Andrew S. O. Lee, Deputy Attorney General (Bert T. Kobayashi, Attorney General, with him on the briefs), for respondent-appellant. Charles B. Dwight III (Stephenson, Ashford & Wriston of counsel) for applicants-appellees.Cases cited from other jurisdictions cannot be used in determining the intention of the King in 1866. We do not find that data or information published and contained in the publications of the U. S. Coast and Geodetic Survey were relied upon by the kamaainas for the purpose of locating seaward boundaries in Hawaii. All of the matters contained in such publications were unknown to the ancient Hawaiians and foreign to the determination of boundaries in Hawaii. Property rights are determined by the law in existence at the time such rights are vested. In re Title of Pa Pelekane, 21 Haw. 175; Keelikolani v. Robinson, supra; In re Kakaako, 30 Haw. 666, 674; Harris v. Carter, 6 Haw. 196.

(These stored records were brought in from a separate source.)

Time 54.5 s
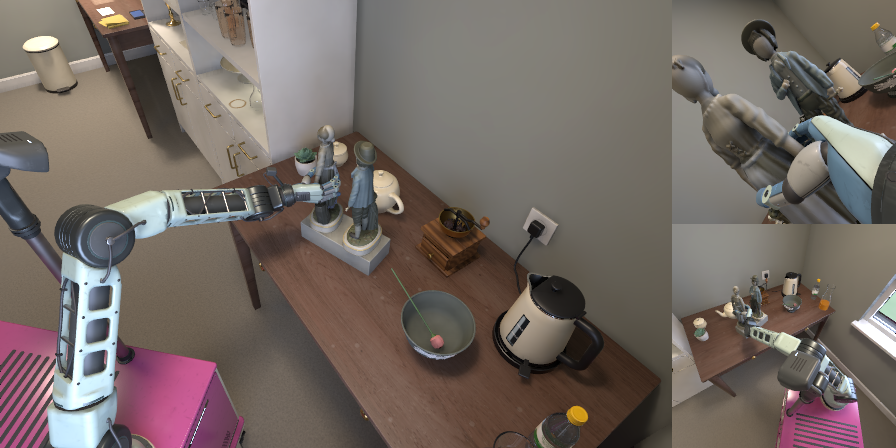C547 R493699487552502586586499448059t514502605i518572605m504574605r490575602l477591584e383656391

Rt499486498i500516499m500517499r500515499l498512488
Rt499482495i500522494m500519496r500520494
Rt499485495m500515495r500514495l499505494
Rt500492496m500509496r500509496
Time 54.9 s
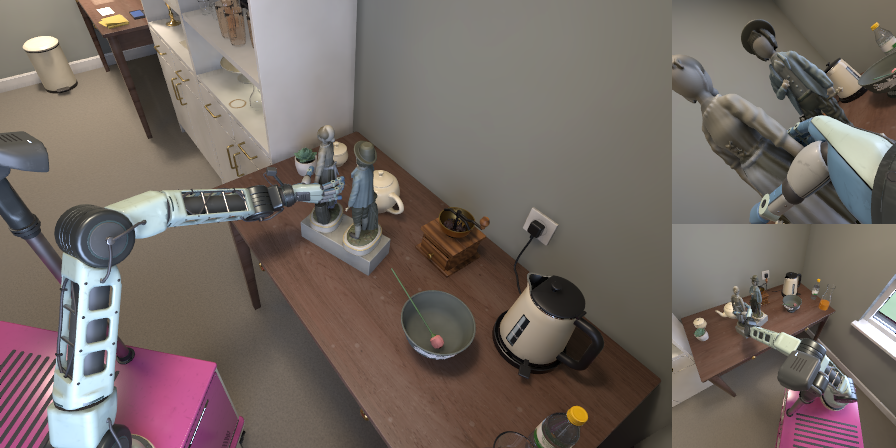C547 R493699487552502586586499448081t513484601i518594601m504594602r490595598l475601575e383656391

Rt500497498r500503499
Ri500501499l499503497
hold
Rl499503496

We find no reference concerning the location of boundaries in Hawaii, prior to 1866, to data contained in the U.S. Coast and Geodetic Survey or to high water mark as the intersection of the seashore with the horizontal plane of mean high water, or .7 or .9 of a foot above sea level. The trial court erred in holding that this was an area solely for the expert testimony of a surveyor to determine from data contained in publications of the U. S. Coast and Geodetic Survey.
Reversed and remanded for further proceedings consistent with this opinion.
The description excludes any line caused by extraordinary phenomena such as storms and tidal waves.
“We use the word ‘kamaaina’ above without translation in our investigation of ancient boundaries, water rights, etc. A good definition of it would be to say that it indicates such a person as the above witness described himself to be, a person familiar from childhood with any locality.” In re Boundaries of Pulehunui, 4 Haw. 239, 245.
Section 1-1, R.L.H. 1955, provides as follows:
“Common law of Territory; exceptions. The common law of England as ascertained by English and American decisions, is declared to be the common law of the Territory of Hawaii in all cases, except as otherwise expressly provided by the Constitution or laws of the United States, or by the laws of the Territory, or fixed by Hawaiian judicial precedent, or established by Hawaiian usage; that no person shall be subject to criminal *317proceedings except as provided by the written laws of the United States or of the Territory." (Emphasis added.)
The State’s expert witness, the government surveyor, noted that it was the practice among the surveyors on the Island of Hawaii to use the limu or moss on the rocky coasts to delineate a boundary.
The surveyor stated that the mean high tide line used by private surveyors is usually further makai than the edge of vegetation or line of debris. He noted that in some areas in the islands, high water mark as defined by appellees placed the boundary under water even during low tide. The State’s exhibit “D” in evidence indicates that the appellees’ line at mean high tide is very nearly coincidental with the line formed at low tide.